Poètesse dont les textes se retrouvent autant dansés, déclamés que performés, Sonia Chiambretto met en scène dans le cadre du Festival d’Automne et du Théâtre Nanterre Amandiers, une pièce autour de la présence policière dans les quartiers.
Renouer avec le mot « émeute » qui littéralement signifie « créer de l’émotion ». Établir un décor de boîtes aux lettres qui rappelle subtilement et intelligemment les grands ensembles dans lesquels vivent ces jeunes. Porter attention à ce bouillonnement créatif « dont l’art, la mode ou la publicité s’approprient les codes ». S’emparer des mots, des consignes proférées par les forces de l’ordre pour les répéter jusqu’à l’absurde. S’entourer de six comédien.ne.s qui « ont tous une histoire avec les violences policière ». Chercher à révéler l’élan vital, amoureux qui met les corps en mouvement et les fait se rencontrer. L’opposer à la politique de la confrontation. Il y a de quoi être stimulé.e dans ce programme.

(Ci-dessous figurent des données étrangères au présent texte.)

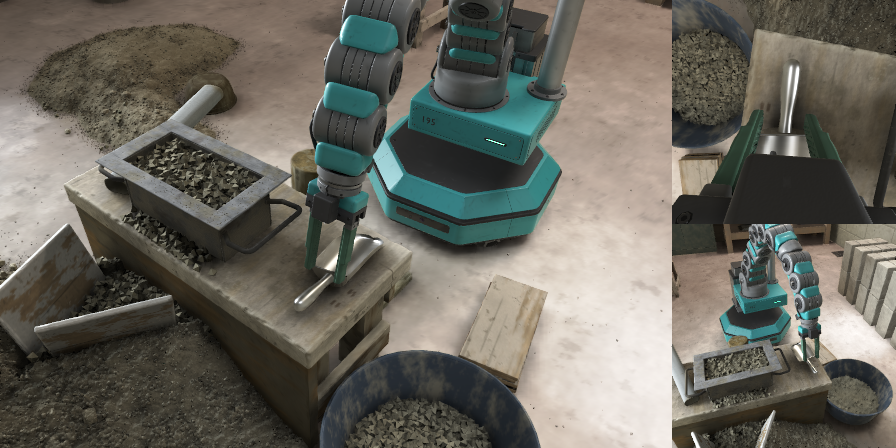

Pourtant quelque chose ne prend pas. L’amour et la violence, l’État et les quartiers, le théâtre et le réel, derrière ces vastes ensembles il y a comme un manque de lignes directrices. La scénographie, aussi enthousiasmante et inventive qu’elle soit, n’empêche pas le trouble au milieu de la multitude de signes qui la nourrissent (logos, acronymes, uniformes). On suit la pièce à tâtons. Un moment aspiré.e.s par la rythmique de la langue. Un autre surpris.e par la présence de Chiambretto aux allures de conférencière avec pupitre et papier à la main. Le flou s’immisce, les rôles se troublent, l’amour disparait pour faire place à la dénonciation. On rappelle factuellement ces morts, victimes de violences policières et on laisse de côté cette ardeur qui leur survit. Comme si entre la fouge virevoltante de ces jeunes comédien.ne.s et les faits et constats sociaux, il fallait faire un choix.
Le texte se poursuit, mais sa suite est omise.